La recherche de Deloitte et Casey Quirk suggère des bénéfices pour
les sociétés de gestion utilisant le big data, qui ont moins de réunions
par an en moyenne que les autres (115 contre 137 pour celles qui
n'utilisent pas le big data) et un taux de prospects qualifiés plus
élevé par réunion (18,1% contre 11% pour celles qui n'utilisent pas le
big data).
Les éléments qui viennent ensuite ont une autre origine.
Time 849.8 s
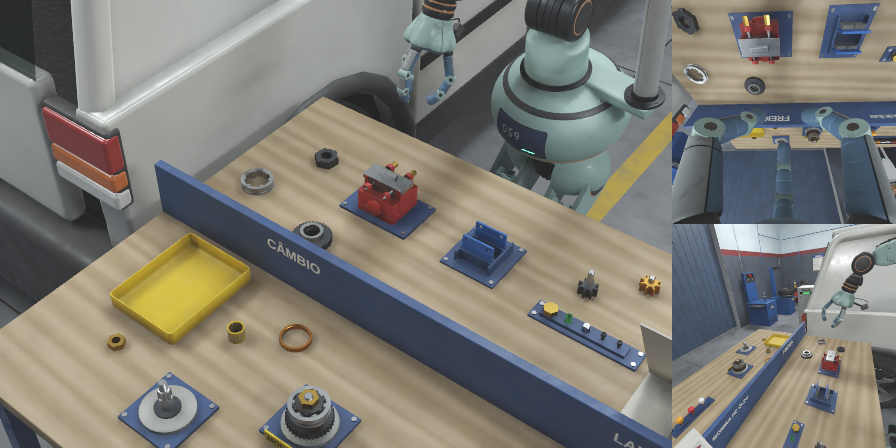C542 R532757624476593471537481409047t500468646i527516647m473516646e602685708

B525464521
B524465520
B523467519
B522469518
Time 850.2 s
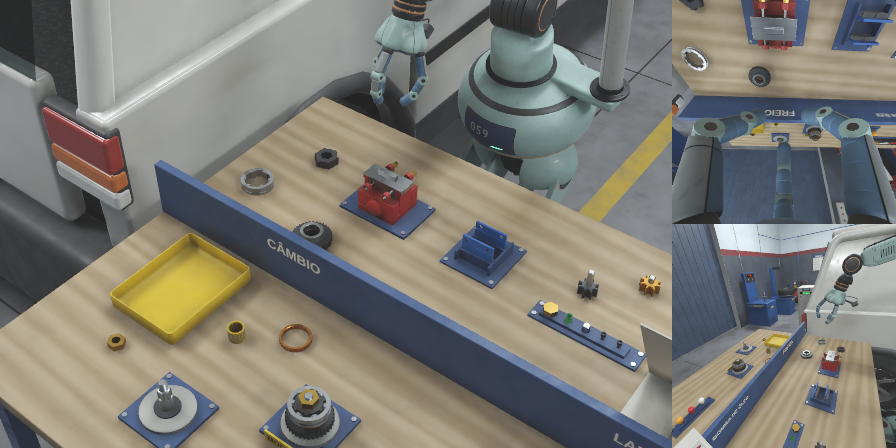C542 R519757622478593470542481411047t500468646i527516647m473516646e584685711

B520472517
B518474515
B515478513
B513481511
L'étude trouve aussi un lien de corrélation avec la
croissance annuelle organique observée des sociétés entre septembre 2015
et septembre 2018, les entreprises usant du big data ayant connu une
croissance annuelle organique de 3% en moyenne lorsque celles ne
l'utilisant pas ont fait face à une décroissance annuelle organique de
2% en moyenne sur la même période.
Deloitte estime que l'utilisation de l'intelligence artificielle par
les sociétés de gestion est aujourd'hui incontournable pour rechercher
de nouveaux relais de croissance, identifier des sources d'alpha via
l'exploitation de la donnée non structurée - selon Pascal Koenig,
l'avenir est au couple gérant de fonds-data scientist - améliorer leur
distribution des produits et leur efficacité opérationnelle.
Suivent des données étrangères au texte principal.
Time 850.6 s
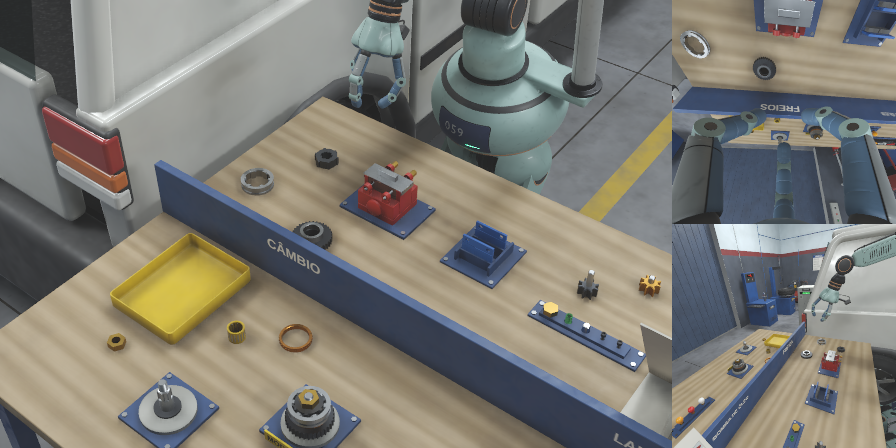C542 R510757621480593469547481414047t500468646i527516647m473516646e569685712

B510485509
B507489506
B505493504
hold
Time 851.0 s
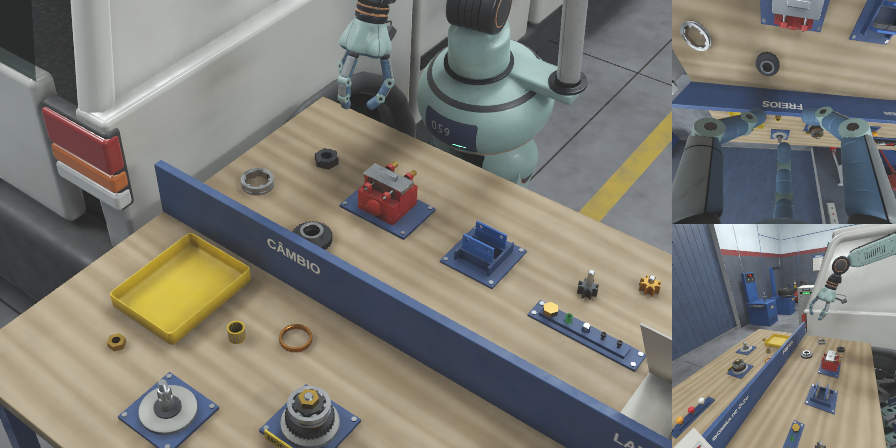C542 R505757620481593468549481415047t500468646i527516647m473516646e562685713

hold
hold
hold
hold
Le consultant constate aussi une hausse des partenariats stratégiques
entre sociétés de gestion et acteurs innovants présents sur les
nouvelles technologies pour la création et distribution de nouveaux
produits/services ou l'efficacité opérationnelle (Axa IM avec Dreams,
Candriam avec IBM Watson, Iznes qui distribue les parts d'OPC d'une
vingtaine de sociétés de gestion via un processus basé sur la
blockchain). L'émergence de modèles intégrant l'ensemble de la chaîne de
valeur, comme c'est le cas avec OFI AM qui peut s'appuyer sur Iznes,
Crystal Finance, Expert & Finance ainsi que Finaveo, est une
tendance qui va se développer.
En filigrane de ces trois grandes tendances apparaît le principal
sujet pour la gestion d'actifs, à savoir l'optimisation des coûts et
l'amélioration des infrastructures et des effectifs au niveau
opérationnel. En résumé, les sociétés de gestion, qui s'estiment
étouffées par les coûts de contrainte (adaptation, réglementation, etc),
doivent être aidées par les nouvelles technologies. L'étude de
Deloitte-Casey Quirk montre que les sociétés de gestion en croissance
rentable rationalisent leurs fonctions supports, faisant appel à moins
de ressources mais plus d'externalisation. Exemple concret, les regtechs
qui améliorent les processus de mise en conformité des SGP et diminuent
les coûts liées à la surréglementation.
La menace pour Pascal Koenig s'appelle aujourd'hui Apple et sa carte
de crédit utilisable sur un iPhone qu'il a conçue avec Goldman Sachs et
Mastercard. La marque à la pomme pourrait-elle entrer dans le secteur de
la gestion d'actifs? " Quand on rentre dans le secteur bancaire, c'est
assez facile de dériver" , a répondu Pascal Koenig.